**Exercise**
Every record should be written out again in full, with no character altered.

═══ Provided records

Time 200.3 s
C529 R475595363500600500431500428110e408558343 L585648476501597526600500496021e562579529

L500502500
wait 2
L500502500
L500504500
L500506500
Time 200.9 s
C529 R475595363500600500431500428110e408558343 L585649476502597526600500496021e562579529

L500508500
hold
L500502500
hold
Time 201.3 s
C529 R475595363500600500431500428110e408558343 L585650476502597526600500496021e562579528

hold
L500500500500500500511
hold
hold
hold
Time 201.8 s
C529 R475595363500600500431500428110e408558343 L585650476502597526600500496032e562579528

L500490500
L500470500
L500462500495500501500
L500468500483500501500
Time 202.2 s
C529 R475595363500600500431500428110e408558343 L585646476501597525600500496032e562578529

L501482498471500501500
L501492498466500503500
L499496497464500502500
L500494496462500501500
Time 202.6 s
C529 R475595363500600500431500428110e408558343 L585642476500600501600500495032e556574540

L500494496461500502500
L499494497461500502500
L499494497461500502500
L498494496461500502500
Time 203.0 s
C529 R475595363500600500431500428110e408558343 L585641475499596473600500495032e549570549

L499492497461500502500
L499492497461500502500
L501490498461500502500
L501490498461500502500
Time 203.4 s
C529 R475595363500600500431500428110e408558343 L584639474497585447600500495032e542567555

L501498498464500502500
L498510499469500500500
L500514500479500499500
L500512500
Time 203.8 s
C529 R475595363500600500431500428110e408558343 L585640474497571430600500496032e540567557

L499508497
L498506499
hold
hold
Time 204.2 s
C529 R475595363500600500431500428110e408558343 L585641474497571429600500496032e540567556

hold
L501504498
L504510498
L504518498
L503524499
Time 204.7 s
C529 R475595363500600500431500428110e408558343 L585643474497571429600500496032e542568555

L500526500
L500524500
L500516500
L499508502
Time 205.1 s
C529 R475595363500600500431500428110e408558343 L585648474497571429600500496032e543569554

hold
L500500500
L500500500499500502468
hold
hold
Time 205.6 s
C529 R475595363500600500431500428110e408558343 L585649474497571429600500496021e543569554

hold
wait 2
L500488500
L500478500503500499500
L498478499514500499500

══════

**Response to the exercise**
Time 200.3 s
C529 R475595363500600500431500428110e408558343 L585648476501597526600500496021e562579529

L500502500
wait 2
L500502500
L500504500
L500506500
Time 200.9 s
C529 R475595363500600500431500428110e408558343 L585649476502597526600500496021e562579529

L500508500
hold
L500502500
hold
Time 201.3 s
C529 R475595363500600500431500428110e408558343 L585650476502597526600500496021e562579528

hold
L500500500500500500511
hold
hold
hold
Time 201.8 s
C529 R475595363500600500431500428110e408558343 L585650476502597526600500496032e562579528

L500490500
L500470500
L500462500495500501500
L500468500483500501500
Time 202.2 s
C529 R475595363500600500431500428110e408558343 L585646476501597525600500496032e562578529

L501482498471500501500
L501492498466500503500
L499496497464500502500
L500494496462500501500
Time 202.6 s
C529 R475595363500600500431500428110e408558343 L585642476500600501600500495032e556574540

L500494496461500502500
L499494497461500502500
L499494497461500502500
L498494496461500502500
Time 203.0 s
C529 R475595363500600500431500428110e408558343 L585641475499596473600500495032e549570549

L499492497461500502500
L499492497461500502500
L501490498461500502500
L501490498461500502500
Time 203.4 s
C529 R475595363500600500431500428110e408558343 L584639474497585447600500495032e542567555

L501498498464500502500
L498510499469500500500
L500514500479500499500
L500512500
Time 203.8 s
C529 R475595363500600500431500428110e408558343 L585640474497571430600500496032e540567557

L499508497
L498506499
hold
hold
Time 204.2 s
C529 R475595363500600500431500428110e408558343 L585641474497571429600500496032e540567556

hold
L501504498
L504510498
L504518498
L503524499
Time 204.7 s
C529 R475595363500600500431500428110e408558343 L585643474497571429600500496032e542568555

L500526500
L500524500
L500516500
L499508502
Time 205.1 s
C529 R475595363500600500431500428110e408558343 L585648474497571429600500496032e543569554

hold
L500500500
L500500500499500502468
hold
hold
Time 205.6 s
C529 R475595363500600500431500428110e408558343 L585649474497571429600500496021e543569554

hold
wait 2
L500488500
L500478500503500499500
L498478499514500499500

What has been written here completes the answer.